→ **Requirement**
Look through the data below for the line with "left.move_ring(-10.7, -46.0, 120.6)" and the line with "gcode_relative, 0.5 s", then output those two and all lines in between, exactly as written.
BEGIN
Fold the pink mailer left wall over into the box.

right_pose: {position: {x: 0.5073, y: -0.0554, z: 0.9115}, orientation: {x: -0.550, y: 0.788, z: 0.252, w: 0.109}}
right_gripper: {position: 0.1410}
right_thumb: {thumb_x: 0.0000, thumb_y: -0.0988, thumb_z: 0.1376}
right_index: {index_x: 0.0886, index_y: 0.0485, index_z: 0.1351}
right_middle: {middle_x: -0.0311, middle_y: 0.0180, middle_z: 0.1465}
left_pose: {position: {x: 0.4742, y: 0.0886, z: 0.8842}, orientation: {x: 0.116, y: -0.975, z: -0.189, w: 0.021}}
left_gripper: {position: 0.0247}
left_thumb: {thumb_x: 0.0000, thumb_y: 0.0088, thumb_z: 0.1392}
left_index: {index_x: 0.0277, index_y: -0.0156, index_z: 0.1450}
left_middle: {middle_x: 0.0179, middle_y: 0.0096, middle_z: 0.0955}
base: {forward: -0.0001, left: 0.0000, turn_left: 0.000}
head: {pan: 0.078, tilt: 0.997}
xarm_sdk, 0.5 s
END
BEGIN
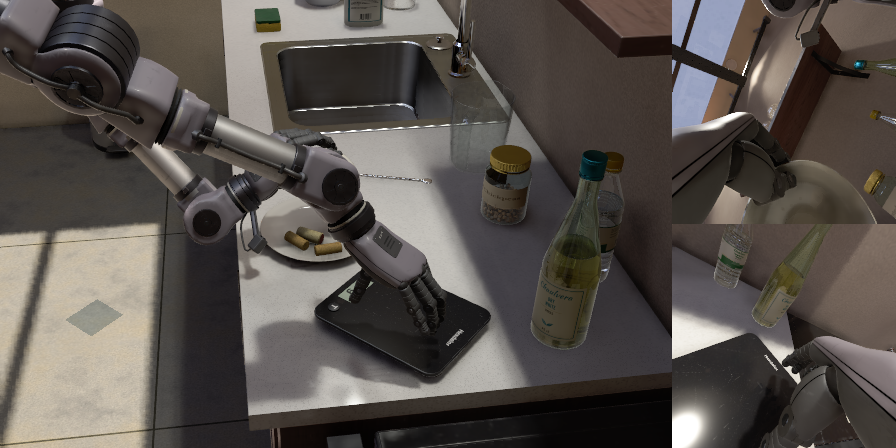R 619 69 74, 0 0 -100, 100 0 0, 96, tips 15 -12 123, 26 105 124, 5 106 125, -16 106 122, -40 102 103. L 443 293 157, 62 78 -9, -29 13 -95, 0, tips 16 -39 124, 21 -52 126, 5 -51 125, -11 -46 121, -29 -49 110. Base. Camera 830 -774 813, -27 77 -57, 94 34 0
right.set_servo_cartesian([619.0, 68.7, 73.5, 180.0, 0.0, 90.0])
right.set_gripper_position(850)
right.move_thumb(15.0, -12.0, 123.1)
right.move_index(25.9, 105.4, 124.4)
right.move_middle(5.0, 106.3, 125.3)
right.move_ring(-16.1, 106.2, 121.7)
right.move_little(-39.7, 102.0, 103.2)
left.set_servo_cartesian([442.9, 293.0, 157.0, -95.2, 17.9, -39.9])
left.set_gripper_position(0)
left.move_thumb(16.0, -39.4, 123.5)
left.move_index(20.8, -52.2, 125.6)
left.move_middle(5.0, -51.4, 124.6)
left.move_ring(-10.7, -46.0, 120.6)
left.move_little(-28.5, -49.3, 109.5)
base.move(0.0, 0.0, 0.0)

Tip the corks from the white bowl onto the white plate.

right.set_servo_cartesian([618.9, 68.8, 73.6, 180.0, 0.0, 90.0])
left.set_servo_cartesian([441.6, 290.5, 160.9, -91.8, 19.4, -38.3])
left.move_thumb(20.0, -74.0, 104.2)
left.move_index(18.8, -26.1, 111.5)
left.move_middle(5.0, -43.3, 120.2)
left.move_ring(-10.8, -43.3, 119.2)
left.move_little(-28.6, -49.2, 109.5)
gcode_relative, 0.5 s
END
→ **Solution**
left.move_ring(-10.7, -46.0, 120.6)
left.move_little(-28.5, -49.3, 109.5)
base.move(0.0, 0.0, 0.0)

Tip the corks from the white bowl onto the white plate.

right.set_servo_cartesian([618.9, 68.8, 73.6, 180.0, 0.0, 90.0])
left.set_servo_cartesian([441.6, 290.5, 160.9, -91.8, 19.4, -38.3])
left.move_thumb(20.0, -74.0, 104.2)
left.move_index(18.8, -26.1, 111.5)
left.move_middle(5.0, -43.3, 120.2)
left.move_ring(-10.8, -43.3, 119.2)
left.move_little(-28.6, -49.2, 109.5)
gcode_relative, 0.5 s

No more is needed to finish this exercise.